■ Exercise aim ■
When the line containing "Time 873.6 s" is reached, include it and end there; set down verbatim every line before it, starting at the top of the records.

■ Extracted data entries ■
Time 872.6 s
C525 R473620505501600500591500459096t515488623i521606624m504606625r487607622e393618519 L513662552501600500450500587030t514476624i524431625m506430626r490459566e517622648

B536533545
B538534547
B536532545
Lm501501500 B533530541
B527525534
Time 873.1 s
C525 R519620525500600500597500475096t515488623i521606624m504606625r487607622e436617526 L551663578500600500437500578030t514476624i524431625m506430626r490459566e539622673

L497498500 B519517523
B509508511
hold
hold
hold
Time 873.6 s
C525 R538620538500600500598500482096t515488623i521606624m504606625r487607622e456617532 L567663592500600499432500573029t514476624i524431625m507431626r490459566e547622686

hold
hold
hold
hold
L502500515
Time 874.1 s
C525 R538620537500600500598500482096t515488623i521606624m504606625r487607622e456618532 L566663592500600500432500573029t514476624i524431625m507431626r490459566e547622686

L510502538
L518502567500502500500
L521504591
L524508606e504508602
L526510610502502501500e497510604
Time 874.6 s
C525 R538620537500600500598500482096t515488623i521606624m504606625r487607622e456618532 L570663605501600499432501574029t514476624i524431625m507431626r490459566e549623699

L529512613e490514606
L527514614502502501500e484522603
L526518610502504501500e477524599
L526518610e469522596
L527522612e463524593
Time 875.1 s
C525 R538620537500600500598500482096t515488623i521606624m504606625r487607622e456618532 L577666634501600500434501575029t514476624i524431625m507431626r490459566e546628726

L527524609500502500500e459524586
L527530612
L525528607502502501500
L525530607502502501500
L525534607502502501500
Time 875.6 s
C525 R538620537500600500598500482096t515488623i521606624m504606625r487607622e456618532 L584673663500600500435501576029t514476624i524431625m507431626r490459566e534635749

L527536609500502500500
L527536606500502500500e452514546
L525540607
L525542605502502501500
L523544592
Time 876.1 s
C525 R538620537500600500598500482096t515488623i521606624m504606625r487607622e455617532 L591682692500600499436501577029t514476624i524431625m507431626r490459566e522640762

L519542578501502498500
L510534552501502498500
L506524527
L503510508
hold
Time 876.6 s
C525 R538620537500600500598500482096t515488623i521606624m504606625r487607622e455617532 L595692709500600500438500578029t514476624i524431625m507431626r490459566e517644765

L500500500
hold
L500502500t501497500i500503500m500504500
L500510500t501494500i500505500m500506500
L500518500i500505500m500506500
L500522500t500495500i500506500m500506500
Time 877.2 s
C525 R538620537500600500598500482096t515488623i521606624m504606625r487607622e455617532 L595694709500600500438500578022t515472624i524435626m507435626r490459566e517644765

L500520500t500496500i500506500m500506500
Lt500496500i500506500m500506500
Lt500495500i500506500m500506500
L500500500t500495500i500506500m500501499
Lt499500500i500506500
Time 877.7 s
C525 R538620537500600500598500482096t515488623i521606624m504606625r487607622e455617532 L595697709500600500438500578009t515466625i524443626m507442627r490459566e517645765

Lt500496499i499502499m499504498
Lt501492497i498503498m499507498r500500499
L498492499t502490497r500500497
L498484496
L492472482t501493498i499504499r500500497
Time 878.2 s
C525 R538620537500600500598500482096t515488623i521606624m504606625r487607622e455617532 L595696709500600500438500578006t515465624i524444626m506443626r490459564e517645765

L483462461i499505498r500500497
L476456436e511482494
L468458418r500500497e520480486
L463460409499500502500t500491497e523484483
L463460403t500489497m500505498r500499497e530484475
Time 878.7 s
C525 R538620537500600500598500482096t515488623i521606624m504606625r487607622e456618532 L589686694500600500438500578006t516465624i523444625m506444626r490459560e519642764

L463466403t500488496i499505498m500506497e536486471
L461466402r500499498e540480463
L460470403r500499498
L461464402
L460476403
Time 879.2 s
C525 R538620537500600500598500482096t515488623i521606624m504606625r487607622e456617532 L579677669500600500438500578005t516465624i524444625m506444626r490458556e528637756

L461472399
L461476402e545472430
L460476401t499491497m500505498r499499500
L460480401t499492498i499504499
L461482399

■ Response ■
Time 872.6 s
C525 R473620505501600500591500459096t515488623i521606624m504606625r487607622e393618519 L513662552501600500450500587030t514476624i524431625m506430626r490459566e517622648

B536533545
B538534547
B536532545
Lm501501500 B533530541
B527525534
Time 873.1 s
C525 R519620525500600500597500475096t515488623i521606624m504606625r487607622e436617526 L551663578500600500437500578030t514476624i524431625m506430626r490459566e539622673

L497498500 B519517523
B509508511
hold
hold
hold
Time 873.6 s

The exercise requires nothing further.